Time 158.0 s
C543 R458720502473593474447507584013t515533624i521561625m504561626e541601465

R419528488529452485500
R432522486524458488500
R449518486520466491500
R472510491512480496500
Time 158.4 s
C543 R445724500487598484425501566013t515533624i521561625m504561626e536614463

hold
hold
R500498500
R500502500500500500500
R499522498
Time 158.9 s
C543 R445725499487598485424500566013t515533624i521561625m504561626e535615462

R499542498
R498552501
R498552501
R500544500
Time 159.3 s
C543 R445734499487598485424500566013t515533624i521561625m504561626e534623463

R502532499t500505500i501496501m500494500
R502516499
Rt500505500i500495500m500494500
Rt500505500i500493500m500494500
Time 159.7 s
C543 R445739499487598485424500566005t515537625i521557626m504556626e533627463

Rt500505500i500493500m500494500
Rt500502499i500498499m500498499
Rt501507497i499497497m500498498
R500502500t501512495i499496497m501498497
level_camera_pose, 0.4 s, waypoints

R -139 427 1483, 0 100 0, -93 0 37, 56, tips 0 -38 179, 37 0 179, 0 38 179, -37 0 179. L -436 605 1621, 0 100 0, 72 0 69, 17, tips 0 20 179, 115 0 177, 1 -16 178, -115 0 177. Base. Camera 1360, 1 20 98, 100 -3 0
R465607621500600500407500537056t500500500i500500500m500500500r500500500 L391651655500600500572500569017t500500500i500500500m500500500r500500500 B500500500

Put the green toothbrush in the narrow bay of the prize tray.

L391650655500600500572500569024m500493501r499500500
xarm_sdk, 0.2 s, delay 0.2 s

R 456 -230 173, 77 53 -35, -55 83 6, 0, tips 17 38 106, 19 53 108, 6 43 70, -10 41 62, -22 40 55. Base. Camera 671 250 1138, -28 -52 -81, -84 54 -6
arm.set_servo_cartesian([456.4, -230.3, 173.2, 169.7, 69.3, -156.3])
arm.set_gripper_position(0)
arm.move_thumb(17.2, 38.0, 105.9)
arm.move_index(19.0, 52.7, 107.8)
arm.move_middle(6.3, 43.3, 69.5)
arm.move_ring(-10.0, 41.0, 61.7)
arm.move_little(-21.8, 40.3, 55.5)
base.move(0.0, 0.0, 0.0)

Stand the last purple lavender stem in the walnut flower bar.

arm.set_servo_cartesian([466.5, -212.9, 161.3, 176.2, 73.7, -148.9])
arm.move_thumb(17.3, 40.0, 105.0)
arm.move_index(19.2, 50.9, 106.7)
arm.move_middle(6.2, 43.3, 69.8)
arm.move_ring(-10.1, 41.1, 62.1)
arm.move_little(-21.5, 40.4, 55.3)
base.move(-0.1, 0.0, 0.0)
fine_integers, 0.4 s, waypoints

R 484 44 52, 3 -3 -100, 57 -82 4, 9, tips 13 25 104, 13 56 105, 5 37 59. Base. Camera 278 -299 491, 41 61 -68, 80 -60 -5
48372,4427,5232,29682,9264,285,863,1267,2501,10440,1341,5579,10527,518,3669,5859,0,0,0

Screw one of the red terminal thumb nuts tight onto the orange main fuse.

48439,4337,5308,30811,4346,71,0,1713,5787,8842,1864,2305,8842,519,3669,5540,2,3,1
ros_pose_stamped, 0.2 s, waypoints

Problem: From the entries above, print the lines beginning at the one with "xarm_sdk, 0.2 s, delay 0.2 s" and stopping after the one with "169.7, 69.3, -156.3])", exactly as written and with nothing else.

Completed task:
xarm_sdk, 0.2 s, delay 0.2 s

R 456 -230 173, 77 53 -35, -55 83 6, 0, tips 17 38 106, 19 53 108, 6 43 70, -10 41 62, -22 40 55. Base. Camera 671 250 1138, -28 -52 -81, -84 54 -6
arm.set_servo_cartesian([456.4, -230.3, 173.2, 169.7, 69.3, -156.3])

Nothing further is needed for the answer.